Demokrasi mahal. Biayanya sangat mahal. Mahal bagi rakyat, karena rakyat akan selalu menjadi sapi perah untuk mengenyangkan perut para pejabat. Gaji anggota Dewan Perwakilan Rakyat (DPR) mendadak menjadi topik perbincangan setelah penyanyi yang juga anggota dewan, Krsidayanti, blak-blakan bicara soal pendapatan yang ia terima sebagai wakil rakyat.

Hal itu ia ungkapkan dalam video bertajuk "NEKAT! KRISDAYANTI BERANI BICARA POLITIK DISINI! | AF UNCENSORED" yang ditayangkan akun YouTube Akbar Faizal Uncensored.

"Setiap tanggal 1 (dapat) Rp 16 juta, tanggal 5 (dapat) Rp 59 juta, kalau enggak salah," kata Krisdayanti dalam video tersebut.

Uang sebesar Rp 16 juta itu merupakan gaji pokok yang diperoleh Krisdayanti, kemudian uang Rp 59 juta lainnya merupakan uang tunjangan yang diterima setiap bulan.

Krisdayanti kemudian menyebut sejumlah uang yang diperoleh sebagai dana aspirasi dan juga uang kunjungan dapil.

"Dana aspirasi, itu memang wajib untuk kita, namanya uang negara. Dana aspirasi kita itu Rp 450 juta, 5 kali dalam setahun," ujar wanita yang biasa disapa KD ini.

Peneliti Forum Masyarakat Peduli Parlemen Indonesia (Formappi) Lucius Karus berpandangan, jumlah gaji yang diterima oleh anggota dewan belum sebanding dengan kinerja yang mereka hasilkan.

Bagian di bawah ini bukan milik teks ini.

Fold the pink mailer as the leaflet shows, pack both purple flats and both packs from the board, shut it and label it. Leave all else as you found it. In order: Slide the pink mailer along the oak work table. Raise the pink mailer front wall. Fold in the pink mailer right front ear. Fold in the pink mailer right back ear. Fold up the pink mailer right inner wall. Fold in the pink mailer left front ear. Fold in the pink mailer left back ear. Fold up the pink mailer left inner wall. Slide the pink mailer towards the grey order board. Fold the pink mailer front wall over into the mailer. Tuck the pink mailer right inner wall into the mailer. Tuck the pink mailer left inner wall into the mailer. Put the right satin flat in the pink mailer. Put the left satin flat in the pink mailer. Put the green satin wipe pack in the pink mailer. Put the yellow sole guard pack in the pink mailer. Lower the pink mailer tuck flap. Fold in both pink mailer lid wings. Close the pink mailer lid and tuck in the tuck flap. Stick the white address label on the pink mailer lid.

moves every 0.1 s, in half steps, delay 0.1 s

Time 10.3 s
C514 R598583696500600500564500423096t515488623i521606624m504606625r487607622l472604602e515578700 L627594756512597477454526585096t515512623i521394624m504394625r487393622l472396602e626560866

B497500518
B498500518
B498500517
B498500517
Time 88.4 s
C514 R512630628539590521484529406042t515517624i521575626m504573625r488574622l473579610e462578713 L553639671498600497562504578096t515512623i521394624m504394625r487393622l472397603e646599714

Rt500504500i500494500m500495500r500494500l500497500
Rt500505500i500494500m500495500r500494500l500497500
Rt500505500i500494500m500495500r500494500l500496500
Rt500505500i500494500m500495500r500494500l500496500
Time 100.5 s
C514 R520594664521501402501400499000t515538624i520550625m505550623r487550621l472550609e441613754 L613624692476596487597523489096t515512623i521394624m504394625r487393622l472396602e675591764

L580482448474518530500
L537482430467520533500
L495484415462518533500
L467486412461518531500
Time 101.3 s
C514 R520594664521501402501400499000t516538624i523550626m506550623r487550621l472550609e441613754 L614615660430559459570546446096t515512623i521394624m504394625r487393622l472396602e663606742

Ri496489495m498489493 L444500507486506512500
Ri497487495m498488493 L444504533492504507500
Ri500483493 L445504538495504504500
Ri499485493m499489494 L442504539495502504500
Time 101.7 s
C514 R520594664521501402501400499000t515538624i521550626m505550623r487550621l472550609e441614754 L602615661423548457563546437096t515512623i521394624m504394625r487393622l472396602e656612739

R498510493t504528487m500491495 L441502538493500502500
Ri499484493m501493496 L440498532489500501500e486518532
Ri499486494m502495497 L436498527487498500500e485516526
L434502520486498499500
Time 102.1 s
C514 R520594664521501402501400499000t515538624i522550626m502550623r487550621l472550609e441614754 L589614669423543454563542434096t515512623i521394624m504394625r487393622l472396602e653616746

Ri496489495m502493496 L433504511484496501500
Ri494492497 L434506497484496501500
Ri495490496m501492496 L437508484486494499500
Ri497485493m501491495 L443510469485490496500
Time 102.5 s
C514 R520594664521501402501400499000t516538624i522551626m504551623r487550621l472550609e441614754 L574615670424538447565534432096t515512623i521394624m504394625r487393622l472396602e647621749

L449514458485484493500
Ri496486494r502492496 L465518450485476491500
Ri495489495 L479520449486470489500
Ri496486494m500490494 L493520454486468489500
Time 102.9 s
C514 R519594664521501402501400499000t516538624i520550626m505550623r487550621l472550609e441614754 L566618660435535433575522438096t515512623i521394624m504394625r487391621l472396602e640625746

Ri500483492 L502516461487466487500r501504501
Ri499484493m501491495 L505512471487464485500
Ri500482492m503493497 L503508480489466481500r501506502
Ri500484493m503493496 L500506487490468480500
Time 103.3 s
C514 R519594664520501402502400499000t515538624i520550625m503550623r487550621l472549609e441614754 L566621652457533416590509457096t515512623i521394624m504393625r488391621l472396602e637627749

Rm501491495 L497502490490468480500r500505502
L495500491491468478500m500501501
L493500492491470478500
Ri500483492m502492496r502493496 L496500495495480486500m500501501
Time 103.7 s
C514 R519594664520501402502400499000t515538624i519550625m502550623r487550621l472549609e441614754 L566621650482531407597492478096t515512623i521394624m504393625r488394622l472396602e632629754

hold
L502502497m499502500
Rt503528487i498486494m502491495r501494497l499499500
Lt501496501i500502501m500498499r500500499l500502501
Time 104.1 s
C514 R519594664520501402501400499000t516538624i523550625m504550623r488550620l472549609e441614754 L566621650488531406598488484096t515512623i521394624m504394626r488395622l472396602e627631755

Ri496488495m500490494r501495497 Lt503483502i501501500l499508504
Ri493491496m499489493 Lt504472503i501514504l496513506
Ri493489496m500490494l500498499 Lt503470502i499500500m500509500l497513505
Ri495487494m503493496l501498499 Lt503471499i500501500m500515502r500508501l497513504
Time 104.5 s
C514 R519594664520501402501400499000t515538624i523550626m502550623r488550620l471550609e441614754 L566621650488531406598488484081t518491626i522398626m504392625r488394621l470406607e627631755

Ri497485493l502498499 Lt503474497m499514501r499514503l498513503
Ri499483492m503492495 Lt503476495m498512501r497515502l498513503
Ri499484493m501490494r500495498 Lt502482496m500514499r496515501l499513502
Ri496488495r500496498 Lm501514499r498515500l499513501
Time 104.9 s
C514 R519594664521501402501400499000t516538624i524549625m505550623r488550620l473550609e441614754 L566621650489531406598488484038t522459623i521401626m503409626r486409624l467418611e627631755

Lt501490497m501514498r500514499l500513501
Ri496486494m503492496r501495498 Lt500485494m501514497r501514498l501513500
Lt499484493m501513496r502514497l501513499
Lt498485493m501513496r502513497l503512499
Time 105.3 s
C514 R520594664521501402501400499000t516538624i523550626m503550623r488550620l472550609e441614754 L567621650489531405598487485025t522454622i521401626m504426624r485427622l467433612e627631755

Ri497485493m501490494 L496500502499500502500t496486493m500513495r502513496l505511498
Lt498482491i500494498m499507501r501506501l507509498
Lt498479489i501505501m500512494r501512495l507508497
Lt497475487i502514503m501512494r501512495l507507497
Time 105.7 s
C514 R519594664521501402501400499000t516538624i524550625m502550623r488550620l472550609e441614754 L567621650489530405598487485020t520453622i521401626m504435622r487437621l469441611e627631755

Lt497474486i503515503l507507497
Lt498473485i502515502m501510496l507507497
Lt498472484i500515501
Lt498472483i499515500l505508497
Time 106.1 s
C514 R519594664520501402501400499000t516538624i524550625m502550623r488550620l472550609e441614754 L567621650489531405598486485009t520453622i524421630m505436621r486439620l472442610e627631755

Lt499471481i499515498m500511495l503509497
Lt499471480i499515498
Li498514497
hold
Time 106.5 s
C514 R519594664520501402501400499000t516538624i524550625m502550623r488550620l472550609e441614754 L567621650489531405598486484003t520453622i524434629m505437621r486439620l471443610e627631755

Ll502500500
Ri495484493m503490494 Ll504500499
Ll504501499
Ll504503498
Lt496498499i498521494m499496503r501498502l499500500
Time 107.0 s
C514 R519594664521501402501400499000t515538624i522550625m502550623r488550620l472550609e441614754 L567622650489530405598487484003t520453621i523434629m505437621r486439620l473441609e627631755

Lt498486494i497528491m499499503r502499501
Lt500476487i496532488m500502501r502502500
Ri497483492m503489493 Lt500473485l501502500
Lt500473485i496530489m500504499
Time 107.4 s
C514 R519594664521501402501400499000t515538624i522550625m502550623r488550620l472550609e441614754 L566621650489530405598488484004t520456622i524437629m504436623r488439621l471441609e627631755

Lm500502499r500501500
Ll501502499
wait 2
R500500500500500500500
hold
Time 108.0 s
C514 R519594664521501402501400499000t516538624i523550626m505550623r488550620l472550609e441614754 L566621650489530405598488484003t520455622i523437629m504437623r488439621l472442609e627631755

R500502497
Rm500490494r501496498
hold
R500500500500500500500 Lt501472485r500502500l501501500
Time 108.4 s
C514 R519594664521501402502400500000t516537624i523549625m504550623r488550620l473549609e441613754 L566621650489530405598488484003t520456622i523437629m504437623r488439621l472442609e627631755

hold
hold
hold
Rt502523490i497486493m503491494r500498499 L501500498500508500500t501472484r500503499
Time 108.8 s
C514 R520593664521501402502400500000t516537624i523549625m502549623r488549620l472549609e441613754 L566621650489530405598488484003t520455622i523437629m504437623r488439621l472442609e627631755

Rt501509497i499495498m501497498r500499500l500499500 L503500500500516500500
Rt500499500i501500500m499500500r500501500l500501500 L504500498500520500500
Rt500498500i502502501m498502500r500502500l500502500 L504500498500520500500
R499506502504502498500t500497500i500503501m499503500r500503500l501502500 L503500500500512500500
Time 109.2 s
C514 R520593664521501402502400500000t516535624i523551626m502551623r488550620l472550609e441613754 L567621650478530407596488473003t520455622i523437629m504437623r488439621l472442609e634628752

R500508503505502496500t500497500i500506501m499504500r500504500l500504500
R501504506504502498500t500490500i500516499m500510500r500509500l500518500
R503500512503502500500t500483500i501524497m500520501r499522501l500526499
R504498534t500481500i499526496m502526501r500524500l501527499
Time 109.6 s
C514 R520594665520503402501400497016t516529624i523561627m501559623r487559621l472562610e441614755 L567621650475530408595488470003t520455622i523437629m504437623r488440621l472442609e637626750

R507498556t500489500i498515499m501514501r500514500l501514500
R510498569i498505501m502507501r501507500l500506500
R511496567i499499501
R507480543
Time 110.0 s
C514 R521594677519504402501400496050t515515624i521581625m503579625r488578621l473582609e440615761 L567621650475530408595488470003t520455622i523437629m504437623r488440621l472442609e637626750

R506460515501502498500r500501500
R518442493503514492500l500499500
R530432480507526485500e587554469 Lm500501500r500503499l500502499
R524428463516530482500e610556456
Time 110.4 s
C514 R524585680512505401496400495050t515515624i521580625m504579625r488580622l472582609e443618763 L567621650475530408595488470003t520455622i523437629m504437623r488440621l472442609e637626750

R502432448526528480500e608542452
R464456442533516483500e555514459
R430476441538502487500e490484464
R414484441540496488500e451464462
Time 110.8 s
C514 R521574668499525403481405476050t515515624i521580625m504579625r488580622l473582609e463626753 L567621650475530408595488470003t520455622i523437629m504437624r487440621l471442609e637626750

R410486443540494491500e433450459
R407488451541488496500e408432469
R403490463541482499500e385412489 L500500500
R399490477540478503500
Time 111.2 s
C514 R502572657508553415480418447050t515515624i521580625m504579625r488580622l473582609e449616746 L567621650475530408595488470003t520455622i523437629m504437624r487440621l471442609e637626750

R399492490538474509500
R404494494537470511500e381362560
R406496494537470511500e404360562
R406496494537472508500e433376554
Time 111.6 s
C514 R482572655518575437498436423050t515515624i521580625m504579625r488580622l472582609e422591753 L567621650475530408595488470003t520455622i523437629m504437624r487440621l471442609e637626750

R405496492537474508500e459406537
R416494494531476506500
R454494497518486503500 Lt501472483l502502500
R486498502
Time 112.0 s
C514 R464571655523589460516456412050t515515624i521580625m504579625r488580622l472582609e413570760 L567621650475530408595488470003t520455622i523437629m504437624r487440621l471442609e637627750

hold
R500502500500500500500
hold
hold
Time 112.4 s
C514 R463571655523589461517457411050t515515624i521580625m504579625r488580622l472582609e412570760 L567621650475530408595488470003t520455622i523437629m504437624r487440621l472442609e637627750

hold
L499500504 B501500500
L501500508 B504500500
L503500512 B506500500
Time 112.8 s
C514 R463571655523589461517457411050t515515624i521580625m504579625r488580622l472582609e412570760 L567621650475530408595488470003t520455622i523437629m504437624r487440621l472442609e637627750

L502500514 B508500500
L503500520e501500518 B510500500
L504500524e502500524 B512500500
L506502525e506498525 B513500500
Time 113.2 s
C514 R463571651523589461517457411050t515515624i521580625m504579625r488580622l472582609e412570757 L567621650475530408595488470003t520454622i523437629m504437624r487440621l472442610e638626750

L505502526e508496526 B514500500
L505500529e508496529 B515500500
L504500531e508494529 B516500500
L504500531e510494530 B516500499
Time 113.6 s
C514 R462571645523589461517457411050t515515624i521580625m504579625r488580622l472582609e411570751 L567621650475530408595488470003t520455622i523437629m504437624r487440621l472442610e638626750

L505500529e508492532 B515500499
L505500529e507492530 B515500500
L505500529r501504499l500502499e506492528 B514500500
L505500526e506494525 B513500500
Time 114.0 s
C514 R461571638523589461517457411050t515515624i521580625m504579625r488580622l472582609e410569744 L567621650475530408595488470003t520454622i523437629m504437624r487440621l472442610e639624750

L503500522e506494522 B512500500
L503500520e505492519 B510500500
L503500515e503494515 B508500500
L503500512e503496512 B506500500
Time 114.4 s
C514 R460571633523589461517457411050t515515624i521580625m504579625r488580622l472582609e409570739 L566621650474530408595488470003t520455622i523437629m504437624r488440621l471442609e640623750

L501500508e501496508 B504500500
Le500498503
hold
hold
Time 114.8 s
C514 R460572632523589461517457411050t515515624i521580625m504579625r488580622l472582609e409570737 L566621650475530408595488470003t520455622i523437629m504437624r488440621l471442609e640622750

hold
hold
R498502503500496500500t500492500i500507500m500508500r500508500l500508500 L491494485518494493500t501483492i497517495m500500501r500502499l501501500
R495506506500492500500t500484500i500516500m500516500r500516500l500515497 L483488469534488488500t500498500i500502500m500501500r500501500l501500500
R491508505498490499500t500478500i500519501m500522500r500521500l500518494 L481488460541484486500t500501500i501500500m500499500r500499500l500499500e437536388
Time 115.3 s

"Terbongkarnya jumlah pendapatan anggota DPR ini tentu saja membuat kita serasa bermimpi. Bagaimana bisa dengan pendapatan sebesar itu kinerja DPR selalu buruk?"

(https://amp.kompas.com/nasional/read/2021/09/16/07533881)

Pernyataan Lucius Karus tersebut tampaknya ada benarnya. Jika kita telaah, nominal gaji yang besar itu apakah berkorelasi atau sebanding dengan kinerja selama ini?

Demokrasi sistem yang tidak efektif karena butuh biaya yang mahal. Biaya mahal ini realitanya bukan untuk menyelesaikan problem-problem masyarakat dan berkorelasi meningkatkan taraf hidup masyarakat. Justru kebalikannya, kebijakan-kebijakan yang lahir dari DPR tersebut nyatanya banyak yang menyengsarakan rakyat. Bukan rahasia lagi, biaya mahal tersebut justru lebih banyak terserap untuk kepentingan pribadi.

Demokrasi berbiaya mahal wajar adanya, karena mereka memproduksi sistem sendiri, motifnya juga untuk asas kepentingan dan manfaat pribadi. Serta merupakan hal yang wajar dalam demokrasi, apabila para pejabat perlu diongkosi dengan gaji yang fantastis. Inilah salah satu dari sekian banyak yang menjadi problem demokrasi. Yakni meniscayakan akan lestarinya ketimpangan sosial dan ekonomi.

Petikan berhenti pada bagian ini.